Por Joceline Gomes
Dando prosseguimento aos debates iniciados no último dia 30, o seminário Racismo, Igualdade e Políticas Públicas retomou suas atividades ontem pela manhã com a mesa “Políticas Públicas de Promoção da Igualdade Racial”. Coordenada pelo professor do departamento de Sociologia da Universidade de Brasília (UnB), Joaze Bernardino, a mesa reuniu pesquisadores de diferentes áreas.
Rosana Heringer, da Universidade Federal do Rio de Janeiro (UFRJ), apresentou algumas conclusões que evidenciam os avanços e dilemas que permeiam a implementação das políticas públicas na educação. Resultados da Pesquisa Nacional por Amostra de Domicílios (PNAD) de 2008 revelam que, da proporção de jovens de 25 anos ou mais que concluíram o ensino superior naquele ano, menos da metade era de negros.
UNIVERSIDADES – Ainda conforme dados do PNAD, citados por Heringer, entre os anos 2000 e 2008, o número de jovens que cursavam o ensino superior dobrou. A proporção de estudantes negros acompanhou esse crescimento, assim como a de brancos. Entretanto, o número de estudantes negros permanece menor do que o de brancos tanto no ensino público quanto no privado. Para Heringer, este é um dos motivos que apontam a necessidade das cotas raciais.

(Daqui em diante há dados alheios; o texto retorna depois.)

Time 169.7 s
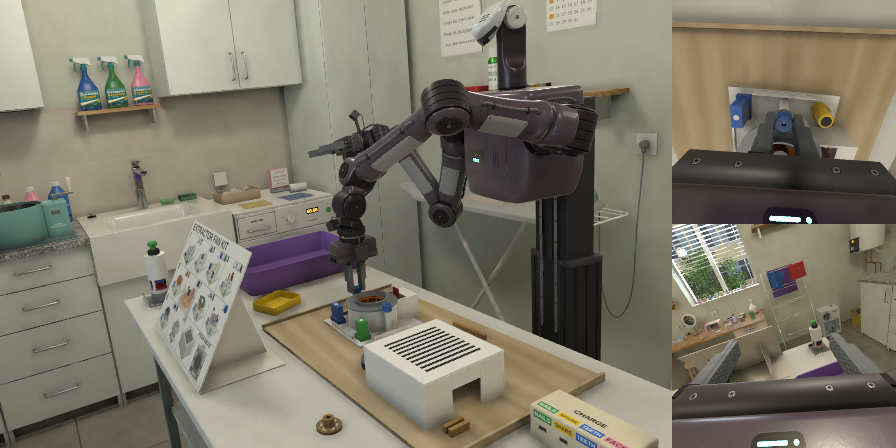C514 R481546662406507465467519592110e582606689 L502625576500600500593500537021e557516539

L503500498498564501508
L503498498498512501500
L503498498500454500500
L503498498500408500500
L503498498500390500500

“As cotas são um assunto polêmico porque tocam numa área sensível que foi, por muito tempo, predominantemente branca. Exatamente por isso precisamos debater mais”, disse.
Ainda segundo Heringer, dados de setembro de 2010 apontam que 87 instituições públicas adotaram ações afirmativas para negros, sendo que 33 adotaram o sistema de cotas e 3 adotaram pontuação adicional, onde são acrescentados 10% da nota tirada no vestibular ao resultado final. Em 2009, 32 mil estudantes ingressaram nas universidades públicas por reservas de vagas como as cotas raciais.
COLEÇÃO – O professor da Universidade Federal de São Carlos (UFSCar), Valter Silvério, participou da tradução da Coleção História Geral da África, e apresentou um pouco da metodologia de trabalho adotada. Além disso, explicou o projeto Brasil-África – Histórias Cruzadas, que visa utilizar a Coleção como material didático de referência em escolas públicas.
A proposta surgiu em 2007, quando representantes da UNESCO, do Ministério da Educação (MEC) e da Secretaria de Políticas de Promoção da Igualdade Racial (SEPPIR) constataram que não havia recursos para a implementação da lei nº 10.639/2003, que estabelece a obrigatoriedade do ensino de “História e Cultura Afro-Brasileira” na rede pública ou privada.
Desde então, Silvério e uma grande equipe trabalharam bastante e lançaram o trabalho no ano passado, com lançamentos regionais este ano. O Brasil é o único país que tem a coleção completa disponibilizada no site da UNESCO gratuitamente e já conforme o novo acordo ortográfico. Segundo ele, foram 80 mil downloads apenas no primeiro mês.
CULTURA – Liv Sovic, professora da Escola de Comunicação da UFRJ, trouxe o aspecto cultural para o debate e provocou: “Aqueles que se opõem às políticas de igualdade falam de defesa à sociedade como se alguém fosse quebrar alguma ordem natural das coisas. Precisamos pensar essa questão”.
Norte-americana, So vik vive no país há muitos anos e percebe as construções sociais feitas sobre o Brasil aos estrangeiros. Sovik costumava ouvir que o povo brasileiro é “muito carinhoso”, mas percebeu que, simultaneamente, é muito violento. Discussões mais aprofundadas sobre as questões raciais, segundo ela, levam mais tempo e esbarram no folclore em torno de construções como Carnaval carioca, por exemplo.
“Quem é estrangeira e branca, como eu, não percebe isso imediatamente. Apontar o racismo e o preconceito é matar o prazer do outro. O que seria do carnaval sem cantar aquela marchinha racista ‘o teu cabelo não nega’?”, questiona.
Para Sovik, parte da discriminação racial se deve também à memória que os negros trazem à sociedade, o que não justifica sua perpetuação. Para a sociedade, segundo a professora, é melhor não lembrar da escravidão porque trás dor para ambos os lados: brancos e negros. Mas, para ela, é preciso repensar essas questões:
“A presença do corpo negro é uma lembrança que nos remete à história do Brasil que precisa ser repensada, rediscutida por meio da memória e história da população”, disse.